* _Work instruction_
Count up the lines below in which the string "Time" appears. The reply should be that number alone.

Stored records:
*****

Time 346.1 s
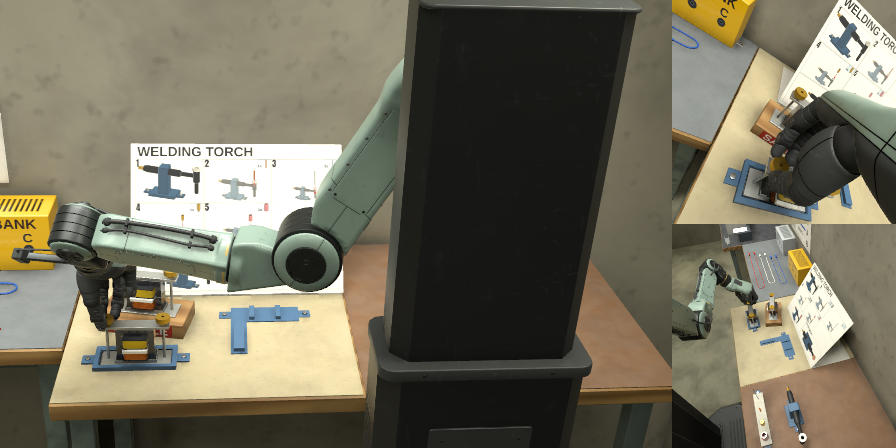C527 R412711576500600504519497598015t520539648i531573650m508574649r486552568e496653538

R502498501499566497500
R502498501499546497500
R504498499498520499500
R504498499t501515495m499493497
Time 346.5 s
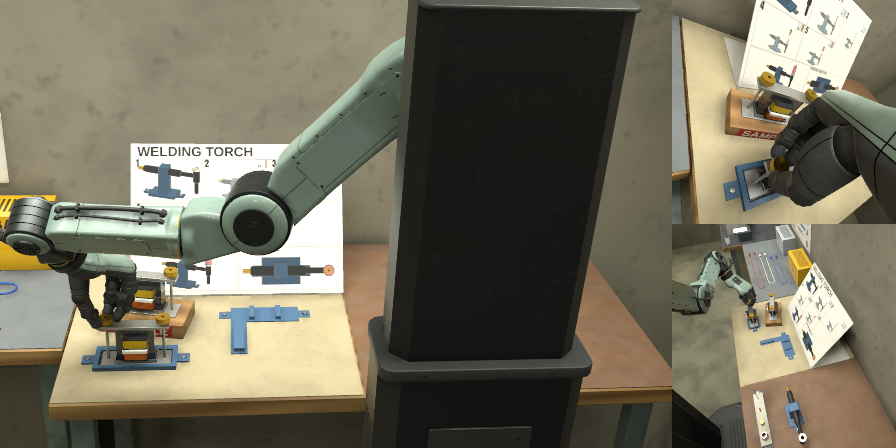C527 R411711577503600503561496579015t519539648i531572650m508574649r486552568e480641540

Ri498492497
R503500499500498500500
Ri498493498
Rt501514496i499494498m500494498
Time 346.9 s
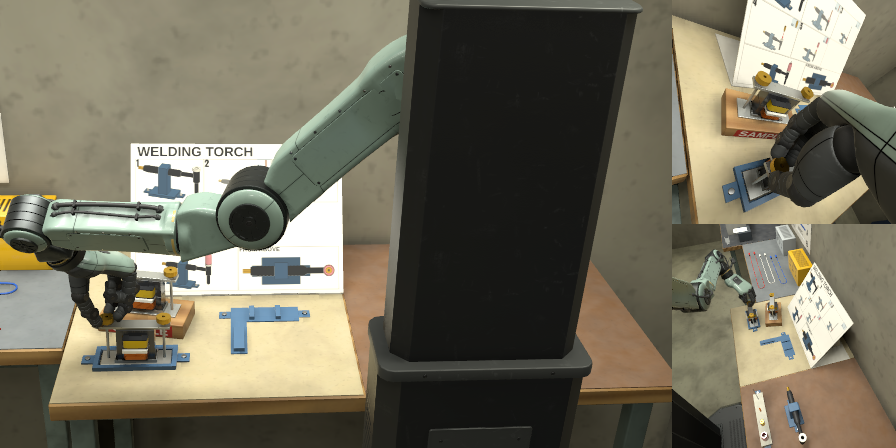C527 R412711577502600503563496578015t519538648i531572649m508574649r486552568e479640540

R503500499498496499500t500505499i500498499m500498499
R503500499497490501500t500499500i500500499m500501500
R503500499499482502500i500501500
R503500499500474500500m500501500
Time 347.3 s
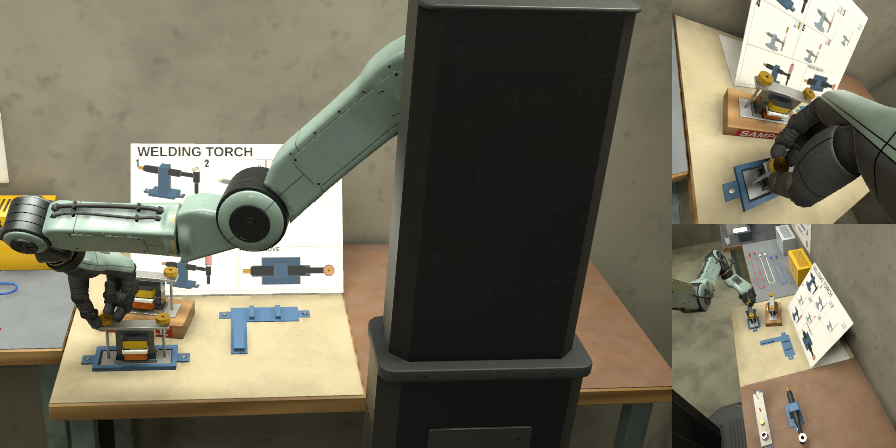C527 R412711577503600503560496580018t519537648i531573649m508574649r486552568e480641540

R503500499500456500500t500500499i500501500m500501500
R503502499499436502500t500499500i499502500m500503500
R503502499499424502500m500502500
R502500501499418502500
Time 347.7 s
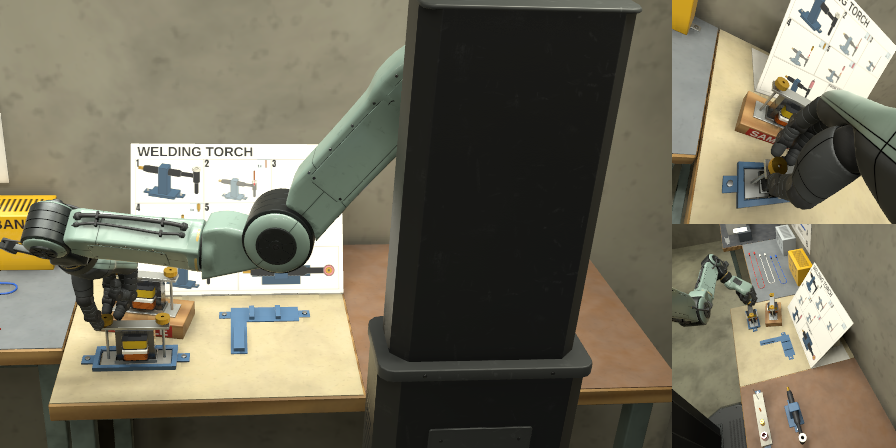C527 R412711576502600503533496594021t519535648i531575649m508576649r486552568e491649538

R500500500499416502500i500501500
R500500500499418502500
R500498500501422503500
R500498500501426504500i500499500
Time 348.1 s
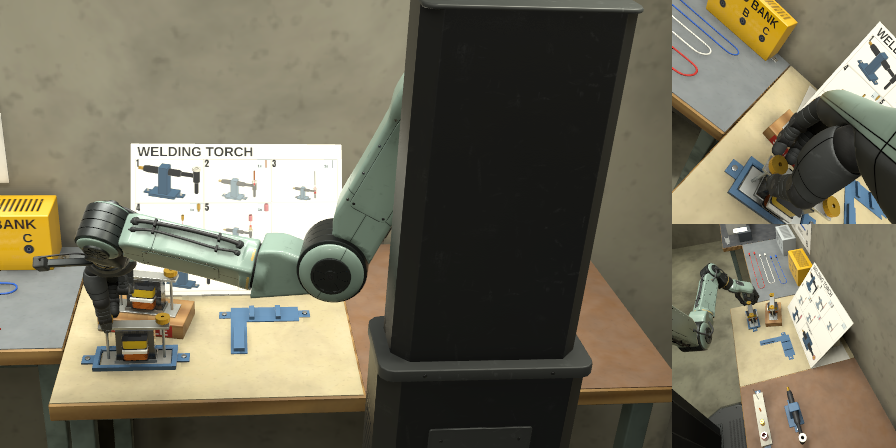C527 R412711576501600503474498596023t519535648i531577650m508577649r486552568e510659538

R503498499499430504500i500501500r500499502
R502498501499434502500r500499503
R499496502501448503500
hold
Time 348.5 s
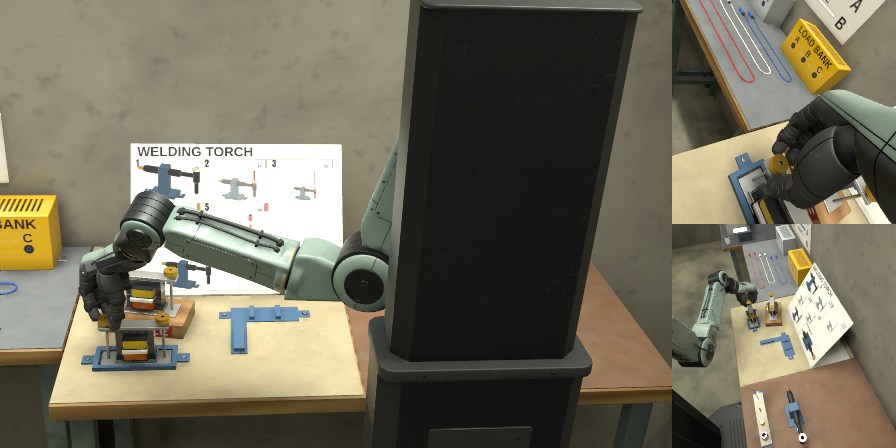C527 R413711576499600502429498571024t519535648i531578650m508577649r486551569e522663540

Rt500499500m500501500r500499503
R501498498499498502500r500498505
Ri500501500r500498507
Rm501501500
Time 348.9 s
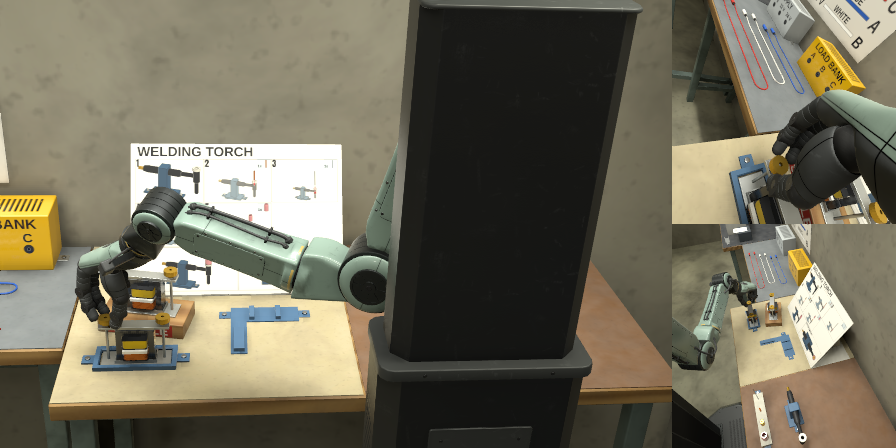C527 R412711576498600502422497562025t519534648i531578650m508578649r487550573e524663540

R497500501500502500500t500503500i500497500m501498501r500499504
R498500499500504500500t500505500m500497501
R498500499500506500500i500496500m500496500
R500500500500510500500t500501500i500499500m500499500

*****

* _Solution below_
8